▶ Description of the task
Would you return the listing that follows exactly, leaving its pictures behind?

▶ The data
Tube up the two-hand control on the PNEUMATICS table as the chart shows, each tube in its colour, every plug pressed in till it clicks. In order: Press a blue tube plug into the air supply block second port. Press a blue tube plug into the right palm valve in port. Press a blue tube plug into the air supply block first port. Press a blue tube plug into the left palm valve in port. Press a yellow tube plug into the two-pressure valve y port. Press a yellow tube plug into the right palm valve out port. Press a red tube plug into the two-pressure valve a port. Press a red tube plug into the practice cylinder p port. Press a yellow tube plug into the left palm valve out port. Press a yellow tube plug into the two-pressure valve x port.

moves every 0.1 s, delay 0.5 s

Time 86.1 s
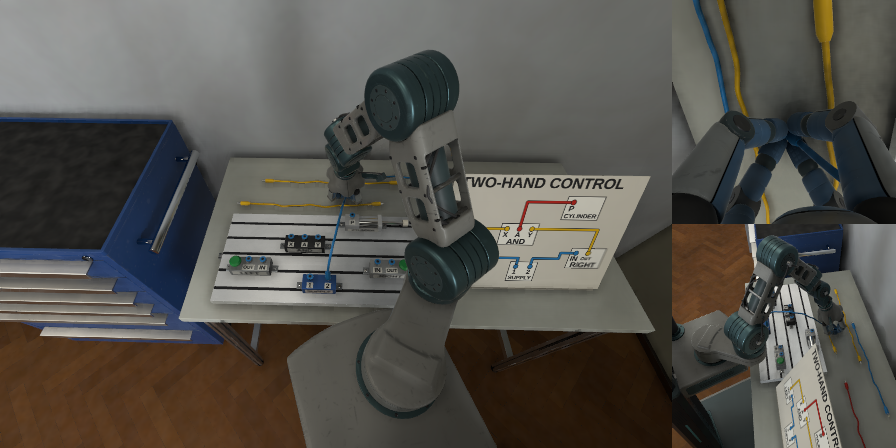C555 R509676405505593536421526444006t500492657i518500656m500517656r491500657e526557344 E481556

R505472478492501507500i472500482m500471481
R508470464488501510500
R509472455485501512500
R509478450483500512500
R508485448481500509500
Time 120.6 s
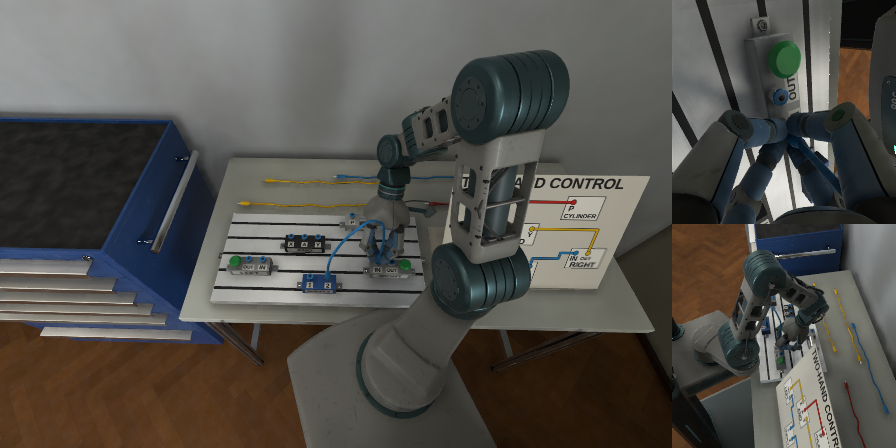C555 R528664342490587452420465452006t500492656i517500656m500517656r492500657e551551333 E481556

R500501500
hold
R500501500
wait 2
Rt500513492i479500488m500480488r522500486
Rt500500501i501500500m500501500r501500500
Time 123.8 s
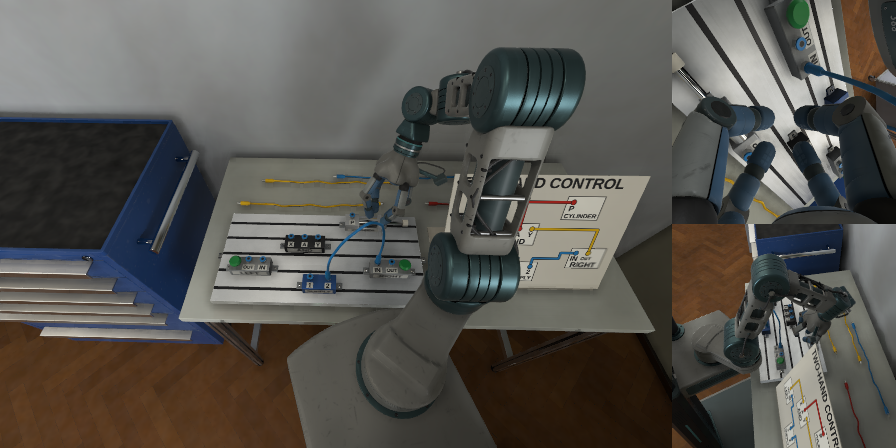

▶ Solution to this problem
Tube up the two-hand control on the PNEUMATICS table as the chart shows, each tube in its colour, every plug pressed in till it clicks. In order: Press a blue tube plug into the air supply block second port. Press a blue tube plug into the right palm valve in port. Press a blue tube plug into the air supply block first port. Press a blue tube plug into the left palm valve in port. Press a yellow tube plug into the two-pressure valve y port. Press a yellow tube plug into the right palm valve out port. Press a red tube plug into the two-pressure valve a port. Press a red tube plug into the practice cylinder p port. Press a yellow tube plug into the left palm valve out port. Press a yellow tube plug into the two-pressure valve x port.

moves every 0.1 s, delay 0.5 s

Time 86.1 s
C555 R509676405505593536421526444006t500492657i518500656m500517656r491500657e526557344 E481556

R505472478492501507500i472500482m500471481
R508470464488501510500
R509472455485501512500
R509478450483500512500
R508485448481500509500
Time 120.6 s
C555 R528664342490587452420465452006t500492656i517500656m500517656r492500657e551551333 E481556

R500501500
hold
R500501500
wait 2
Rt500513492i479500488m500480488r522500486
Rt500500501i501500500m500501500r501500500
Time 123.8 s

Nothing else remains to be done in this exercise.